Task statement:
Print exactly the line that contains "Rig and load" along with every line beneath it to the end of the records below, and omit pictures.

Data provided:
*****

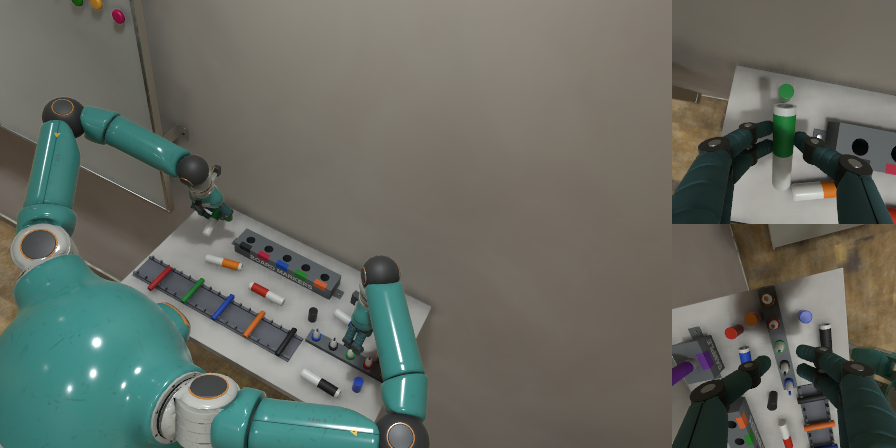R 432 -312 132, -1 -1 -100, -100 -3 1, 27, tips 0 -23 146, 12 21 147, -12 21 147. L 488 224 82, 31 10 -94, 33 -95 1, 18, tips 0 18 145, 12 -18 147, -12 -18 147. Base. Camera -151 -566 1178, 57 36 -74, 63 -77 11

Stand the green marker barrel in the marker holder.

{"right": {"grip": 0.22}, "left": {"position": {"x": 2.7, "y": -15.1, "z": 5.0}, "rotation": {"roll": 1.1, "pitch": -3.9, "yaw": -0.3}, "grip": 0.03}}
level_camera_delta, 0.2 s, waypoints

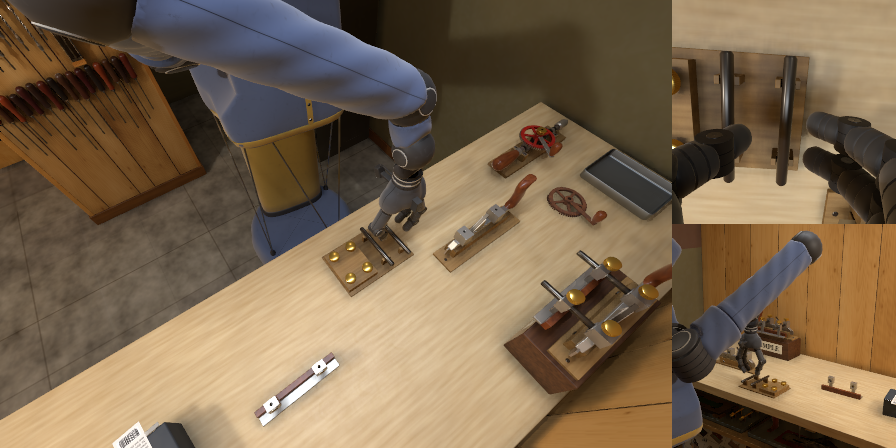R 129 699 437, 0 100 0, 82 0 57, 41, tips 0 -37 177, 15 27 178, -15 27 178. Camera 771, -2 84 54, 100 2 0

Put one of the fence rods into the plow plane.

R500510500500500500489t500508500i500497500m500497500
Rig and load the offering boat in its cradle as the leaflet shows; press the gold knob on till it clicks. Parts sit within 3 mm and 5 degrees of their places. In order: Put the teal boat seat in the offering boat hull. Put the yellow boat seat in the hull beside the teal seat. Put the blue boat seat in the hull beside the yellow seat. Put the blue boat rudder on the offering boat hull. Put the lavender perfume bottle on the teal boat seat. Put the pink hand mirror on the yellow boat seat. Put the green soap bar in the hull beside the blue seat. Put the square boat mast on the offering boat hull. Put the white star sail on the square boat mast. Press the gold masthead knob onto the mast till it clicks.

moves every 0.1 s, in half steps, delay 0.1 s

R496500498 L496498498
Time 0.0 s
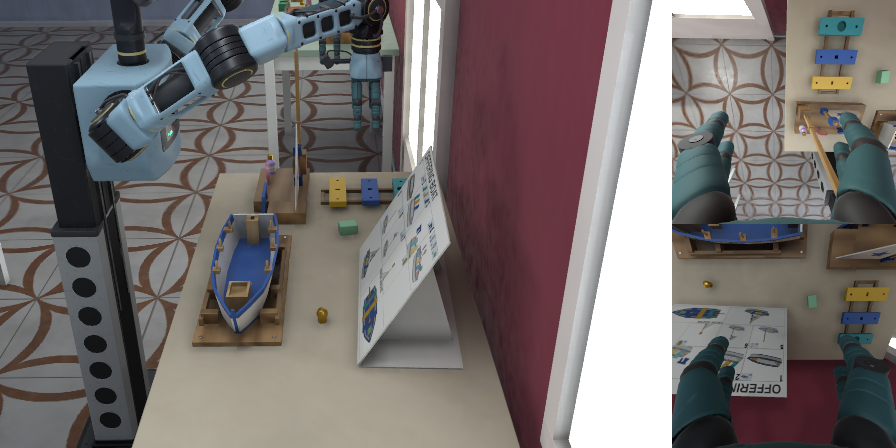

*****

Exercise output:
Rig and load the offering boat in its cradle as the leaflet shows; press the gold knob on till it clicks. Parts sit within 3 mm and 5 degrees of their places. In order: Put the teal boat seat in the offering boat hull. Put the yellow boat seat in the hull beside the teal seat. Put the blue boat seat in the hull beside the yellow seat. Put the blue boat rudder on the offering boat hull. Put the lavender perfume bottle on the teal boat seat. Put the pink hand mirror on the yellow boat seat. Put the green soap bar in the hull beside the blue seat. Put the square boat mast on the offering boat hull. Put the white star sail on the square boat mast. Press the gold masthead knob onto the mast till it clicks.

moves every 0.1 s, in half steps, delay 0.1 s

R496500498 L496498498
Time 0.0 s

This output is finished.